Henri Olivier, Lavogne, 2000
Sculpture pour les oiseaux, les moutons, les salamandres, les papillons…
Bassin en porphyre, installation permanente
Musée Promenade, Digne-les-Bains
Lavogne, désigne la mare formée au fond d’une cavité, parfois aménagée par l’homme, dans un causse (un plateau calcaire significatif des pays très secs) ; les animaux sauvages ou d’élevage viennent s’y abreuver. La ruralité du territoire, son histoire liée au pastoralisme et aux modifications engendrées du paysage sont très directement évoquées. Le bassin-installation est réalisé en porphyre bleu. Cette roche magmatique parsemée de cristaux blancs le rend imperméable et miroitant. Ses qualités ennoblissent le simple abreuvoir en objet esthétique. Les reflets chatoyants et vibratoires agissent au cœur de l’œuvre, suscitant une perception autre du paysage.
En consultant des cartes de végétation des années 50 autour du parc, Henri Olivier constate que les pins noirs d’Autriche ont, depuis, colonisé le territoire, descendant des sommets vers les plaines, et modifiant considérablement la végétation jusqu’au jardin Saint-Benoît. La coupe des pins noirs sur le pourtour de la zone d’implantation de sa sculpture a permis aux chênes autochtones de reprendre le dessus, à l’herbe et aux fleurs de repousser et de favoriser la biodiversité. Lavogne – Sculpture pour les oiseaux, les moutons, les salamandres, les papillons… y prend tout son sens. Elle adopte la perspective du care – prenant soin de rétablir des conditions équilibrées entre présence humaine et vie naturelle.
« Je voudrais m’asseoir à l’ombre, dans un fauteuil qui m’enracine dans ce lieu, ne plus bouger jusqu’à l’engourdissement, jusqu’à m’intégrer, ici. Comme un arbre. Comprendre les choses de ce seul point de vue, mais en percevant tout : l’ombre, l’air, les odeurs, les mouvements. Pas d’une façon intelligible ; plutôt sensitive. Une contemplation ; être dedans, appartenir et participer à l’état des lieux. » Henri Olivier, dossier de presse de l’exposition Henri Olivier, 2006, Domaine de Baudouvin/La Valette du var.

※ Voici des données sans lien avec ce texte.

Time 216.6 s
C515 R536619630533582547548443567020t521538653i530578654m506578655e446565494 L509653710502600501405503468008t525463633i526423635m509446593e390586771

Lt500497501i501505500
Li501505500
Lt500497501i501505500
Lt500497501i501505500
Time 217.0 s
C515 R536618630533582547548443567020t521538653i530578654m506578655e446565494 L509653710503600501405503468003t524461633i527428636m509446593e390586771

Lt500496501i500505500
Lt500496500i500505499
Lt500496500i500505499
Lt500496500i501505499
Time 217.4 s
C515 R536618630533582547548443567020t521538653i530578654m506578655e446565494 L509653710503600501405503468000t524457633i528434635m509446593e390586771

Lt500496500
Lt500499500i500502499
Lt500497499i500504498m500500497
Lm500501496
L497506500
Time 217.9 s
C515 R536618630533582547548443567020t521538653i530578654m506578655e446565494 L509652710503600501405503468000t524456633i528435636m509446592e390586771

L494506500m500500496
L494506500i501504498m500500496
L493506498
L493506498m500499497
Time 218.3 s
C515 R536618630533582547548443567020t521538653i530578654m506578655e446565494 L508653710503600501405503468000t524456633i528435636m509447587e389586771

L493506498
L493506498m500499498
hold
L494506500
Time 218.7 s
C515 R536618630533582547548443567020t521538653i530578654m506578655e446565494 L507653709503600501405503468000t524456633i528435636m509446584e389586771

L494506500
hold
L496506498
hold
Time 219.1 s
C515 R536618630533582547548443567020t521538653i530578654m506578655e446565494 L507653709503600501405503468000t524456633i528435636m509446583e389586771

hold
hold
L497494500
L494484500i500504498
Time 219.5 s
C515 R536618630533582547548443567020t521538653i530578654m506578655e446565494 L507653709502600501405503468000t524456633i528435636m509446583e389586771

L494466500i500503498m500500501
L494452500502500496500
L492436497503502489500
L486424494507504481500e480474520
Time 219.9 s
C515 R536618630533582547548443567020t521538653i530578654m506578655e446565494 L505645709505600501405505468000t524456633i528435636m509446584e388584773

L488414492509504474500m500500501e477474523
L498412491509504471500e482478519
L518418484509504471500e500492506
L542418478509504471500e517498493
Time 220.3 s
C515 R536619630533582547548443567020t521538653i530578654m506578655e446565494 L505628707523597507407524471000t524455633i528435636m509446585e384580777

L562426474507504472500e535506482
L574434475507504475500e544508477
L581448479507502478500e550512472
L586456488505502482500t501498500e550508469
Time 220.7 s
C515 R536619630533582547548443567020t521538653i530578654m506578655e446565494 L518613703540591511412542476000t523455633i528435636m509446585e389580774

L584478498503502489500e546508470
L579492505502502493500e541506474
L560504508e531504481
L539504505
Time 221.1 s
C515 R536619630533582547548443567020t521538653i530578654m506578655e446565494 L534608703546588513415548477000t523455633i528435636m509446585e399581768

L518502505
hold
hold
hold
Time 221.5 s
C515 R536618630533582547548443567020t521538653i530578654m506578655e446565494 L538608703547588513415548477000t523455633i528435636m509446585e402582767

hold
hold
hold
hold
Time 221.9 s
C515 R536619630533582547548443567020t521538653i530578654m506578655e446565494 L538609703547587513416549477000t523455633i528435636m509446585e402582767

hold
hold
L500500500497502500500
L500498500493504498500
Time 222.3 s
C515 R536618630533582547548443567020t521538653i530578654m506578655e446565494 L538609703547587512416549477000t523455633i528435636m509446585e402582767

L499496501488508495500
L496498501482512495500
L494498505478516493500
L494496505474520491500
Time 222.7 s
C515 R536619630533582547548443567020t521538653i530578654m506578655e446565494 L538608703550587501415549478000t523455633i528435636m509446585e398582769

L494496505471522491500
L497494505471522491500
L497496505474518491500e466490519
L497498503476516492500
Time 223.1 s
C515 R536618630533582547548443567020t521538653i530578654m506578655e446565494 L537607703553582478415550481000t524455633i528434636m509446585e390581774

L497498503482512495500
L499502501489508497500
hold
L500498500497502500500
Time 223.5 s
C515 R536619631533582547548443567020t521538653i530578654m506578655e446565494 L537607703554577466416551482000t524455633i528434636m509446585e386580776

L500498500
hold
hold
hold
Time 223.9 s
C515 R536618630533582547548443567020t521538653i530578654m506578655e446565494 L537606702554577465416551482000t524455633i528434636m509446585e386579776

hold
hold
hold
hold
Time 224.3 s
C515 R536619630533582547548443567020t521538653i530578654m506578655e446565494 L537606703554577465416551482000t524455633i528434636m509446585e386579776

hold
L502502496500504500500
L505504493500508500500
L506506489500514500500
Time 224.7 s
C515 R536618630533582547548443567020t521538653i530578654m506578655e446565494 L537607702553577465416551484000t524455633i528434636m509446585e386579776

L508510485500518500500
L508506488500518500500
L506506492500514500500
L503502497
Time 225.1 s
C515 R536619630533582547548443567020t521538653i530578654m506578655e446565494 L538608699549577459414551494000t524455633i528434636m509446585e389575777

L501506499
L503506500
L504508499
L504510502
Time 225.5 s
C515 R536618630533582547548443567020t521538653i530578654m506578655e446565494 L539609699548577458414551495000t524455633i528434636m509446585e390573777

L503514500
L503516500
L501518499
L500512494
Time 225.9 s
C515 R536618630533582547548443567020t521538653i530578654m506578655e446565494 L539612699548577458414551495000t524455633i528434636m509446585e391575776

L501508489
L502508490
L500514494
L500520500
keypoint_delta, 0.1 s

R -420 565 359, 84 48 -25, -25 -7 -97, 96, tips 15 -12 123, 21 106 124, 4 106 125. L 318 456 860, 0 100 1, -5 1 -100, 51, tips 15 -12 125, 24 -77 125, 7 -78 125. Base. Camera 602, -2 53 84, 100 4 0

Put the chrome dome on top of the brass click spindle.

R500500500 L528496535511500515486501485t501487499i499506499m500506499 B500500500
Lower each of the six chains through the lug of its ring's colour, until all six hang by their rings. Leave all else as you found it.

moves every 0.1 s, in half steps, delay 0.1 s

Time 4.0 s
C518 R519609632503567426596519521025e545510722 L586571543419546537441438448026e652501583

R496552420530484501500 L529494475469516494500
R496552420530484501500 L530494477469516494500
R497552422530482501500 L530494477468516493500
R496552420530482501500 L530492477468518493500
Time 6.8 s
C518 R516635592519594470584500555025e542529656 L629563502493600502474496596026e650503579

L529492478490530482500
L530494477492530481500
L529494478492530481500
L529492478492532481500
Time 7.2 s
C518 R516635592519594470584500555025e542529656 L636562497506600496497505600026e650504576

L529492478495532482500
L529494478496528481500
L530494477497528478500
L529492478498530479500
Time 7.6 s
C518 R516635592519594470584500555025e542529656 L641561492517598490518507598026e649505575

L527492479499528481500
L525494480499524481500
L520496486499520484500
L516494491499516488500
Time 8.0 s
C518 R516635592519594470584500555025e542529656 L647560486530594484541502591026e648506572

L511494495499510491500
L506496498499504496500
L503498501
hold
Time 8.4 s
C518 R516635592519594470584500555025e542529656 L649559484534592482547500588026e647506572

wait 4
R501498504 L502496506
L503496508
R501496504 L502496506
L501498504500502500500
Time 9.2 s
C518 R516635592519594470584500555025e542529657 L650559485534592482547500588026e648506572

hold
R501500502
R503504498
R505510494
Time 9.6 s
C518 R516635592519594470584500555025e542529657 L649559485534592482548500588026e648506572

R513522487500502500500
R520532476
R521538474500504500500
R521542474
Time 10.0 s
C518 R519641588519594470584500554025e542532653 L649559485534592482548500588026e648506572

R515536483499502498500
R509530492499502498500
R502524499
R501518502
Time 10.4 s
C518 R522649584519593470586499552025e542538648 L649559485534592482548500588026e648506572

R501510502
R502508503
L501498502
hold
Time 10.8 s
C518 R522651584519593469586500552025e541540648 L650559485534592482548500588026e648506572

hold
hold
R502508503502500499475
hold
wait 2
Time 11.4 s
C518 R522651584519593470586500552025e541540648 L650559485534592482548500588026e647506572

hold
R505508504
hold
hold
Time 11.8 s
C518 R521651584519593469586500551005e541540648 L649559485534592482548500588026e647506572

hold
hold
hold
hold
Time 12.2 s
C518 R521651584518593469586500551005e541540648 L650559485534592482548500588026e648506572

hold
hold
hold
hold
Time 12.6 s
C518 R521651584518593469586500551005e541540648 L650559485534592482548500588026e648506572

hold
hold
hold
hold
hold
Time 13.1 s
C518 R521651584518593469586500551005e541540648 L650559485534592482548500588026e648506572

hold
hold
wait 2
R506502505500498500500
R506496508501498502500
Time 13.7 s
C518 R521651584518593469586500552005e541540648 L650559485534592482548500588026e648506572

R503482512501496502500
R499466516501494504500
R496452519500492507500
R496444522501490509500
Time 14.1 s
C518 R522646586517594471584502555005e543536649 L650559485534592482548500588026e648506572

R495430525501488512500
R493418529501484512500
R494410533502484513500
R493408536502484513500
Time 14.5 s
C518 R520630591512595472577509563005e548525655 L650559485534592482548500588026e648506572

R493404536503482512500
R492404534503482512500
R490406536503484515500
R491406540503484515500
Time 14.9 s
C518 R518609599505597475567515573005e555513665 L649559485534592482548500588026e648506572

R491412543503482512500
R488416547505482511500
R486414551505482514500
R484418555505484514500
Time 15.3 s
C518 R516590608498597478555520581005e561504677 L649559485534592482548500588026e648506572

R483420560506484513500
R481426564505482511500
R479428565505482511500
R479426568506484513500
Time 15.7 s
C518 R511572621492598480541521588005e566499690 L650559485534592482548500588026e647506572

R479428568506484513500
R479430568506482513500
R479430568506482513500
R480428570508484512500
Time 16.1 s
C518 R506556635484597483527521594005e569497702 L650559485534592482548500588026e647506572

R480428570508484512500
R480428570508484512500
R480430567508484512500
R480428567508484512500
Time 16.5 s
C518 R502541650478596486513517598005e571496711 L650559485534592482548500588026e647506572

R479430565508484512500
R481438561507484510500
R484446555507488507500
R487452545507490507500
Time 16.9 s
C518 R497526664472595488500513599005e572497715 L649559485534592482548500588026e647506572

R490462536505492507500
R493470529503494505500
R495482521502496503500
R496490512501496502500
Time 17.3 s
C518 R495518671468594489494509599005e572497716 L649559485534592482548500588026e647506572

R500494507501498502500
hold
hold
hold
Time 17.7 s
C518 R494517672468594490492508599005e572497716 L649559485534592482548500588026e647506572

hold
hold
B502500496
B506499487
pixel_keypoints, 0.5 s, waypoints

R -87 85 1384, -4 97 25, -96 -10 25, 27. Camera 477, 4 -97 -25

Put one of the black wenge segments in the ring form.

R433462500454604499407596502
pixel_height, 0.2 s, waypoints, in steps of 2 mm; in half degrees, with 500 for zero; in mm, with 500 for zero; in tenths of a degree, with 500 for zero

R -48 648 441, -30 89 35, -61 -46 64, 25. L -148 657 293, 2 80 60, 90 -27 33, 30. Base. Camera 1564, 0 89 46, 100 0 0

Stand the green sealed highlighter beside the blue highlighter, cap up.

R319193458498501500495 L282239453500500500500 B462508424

Des Alpes Maritimes, d’où il vit et travaille depuis 1980, Henri Olivier a développé une démarche artistique nourrie d’une expérience de paysagiste. Dans le contexte de son enseignement donné à l’École Méditerranéenne des Jardins et du Paysage de Grasse, il a réalisé plusieurs jardins, puis conçu les quatre patios de la Villa Arson Nice (2011), avant d’élaborer des projets et réalisations de jardins en France, aux États-Unis, en Grande-Bretagne et au Maroc jusqu’en 2015. Il reste de cette pratique une connaissance profonde des milieux. Son travail d’installations et de sculptures puisent les ressources et les formes dans le domaine naturel, mais sans l’épuiser, en en valorisant les qualités et en mesurant les impacts de ses interventions. Si le sculptural rencontre le végétal, l’attention de l’artiste se concentre sur l’imperceptible énergie contenue dans la matière (Synapse, 2017) ou le parcours de l’ombre (Ligne d’horizon, 1993-2017). En extérieur où il agit avec autant de précisions, ses interventions légères entrent en dialogue avec le site et établissent un équilibre entre nature et culture. Loin de la monumentalité, son travail s’efforce de souligner en s’effaçant, de valoriser en chuchotant, dans une pleine conscience des enjeux esthétiques et environnementaux, sur lesquels l’artiste se positionne.